Sean Yates insists he can leave cycling with his “head held high” having retired from the sport for “purely personal reasons”.
Yates has been Team Sky’s lead directeur sportif since the team’s inception in 2010.
Team Sky chief Dave Brailsford has interviewed every rider and member of staff in the wake of the Lance Armstrong scandal and asked them to sign up to a written policy affirming no past or present involvement in doping.
But Brailsford insists Yates’ departure from the team is not related to the team’s anti-doping policy.
“Sean joined us in our first year and has been with us for three tough but rewarding seasons,” said Brailsford. “After a long career in professional cycling, he has told us that he wants to move on, for purely personal reasons.
“Sean has been a great support to the riders on the road and a valuable colleague to us all. We wish him the best for the next step in his life.”
Yates has been an instrumental figure in Team Sky’s success to date and masterminded Bradley Wiggins’ Tour de France victory from the team car.
The former pro, one of only six Britons to wear the Tour de France’s yellow jersey, rode with Armstrong at Motorola from 1992 to 1996 and, having moved into team management, helped direct Discovery Channel when the disgraced American won the last of his seven Tour ‘victories’ in 2005, and Astana when Armstrong finished third in 2009.
When the Armstrong scandal broke, Yates said he “never had any inclination that this type of practice was going on” in an interview with BBC Radio 5 Live.

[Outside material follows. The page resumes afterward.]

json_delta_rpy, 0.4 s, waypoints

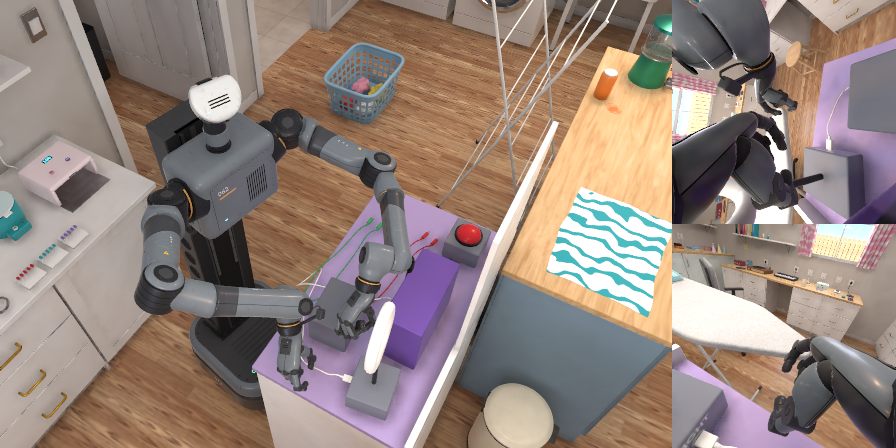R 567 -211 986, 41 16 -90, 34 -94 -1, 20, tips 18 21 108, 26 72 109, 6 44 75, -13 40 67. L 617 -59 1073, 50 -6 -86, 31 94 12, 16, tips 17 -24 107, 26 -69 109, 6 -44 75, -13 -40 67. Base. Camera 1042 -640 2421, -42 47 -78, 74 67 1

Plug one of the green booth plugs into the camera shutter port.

Last week, race coach Bobby Julich left Team Sky after admitting to using EPO as a rider in the 1990s, and Yates said in a a statement that the timing of his announcement would raise eyebrows.
The 52-year-old said: “The last three years with Team Sky have been fantastic and a highlight of my long career in cycling. I’m proud to have been involved with the team at such an incredible time for the sport. I have suffered with my health in recent years and have spent a lot of time away from my home, so I feel the time is right to focus on myself and my family.
“I realise the timing of my retirement will lead to speculation, given what is currently going on in the sport, but I can walk away with my head held high knowing I have done nothing wrong.”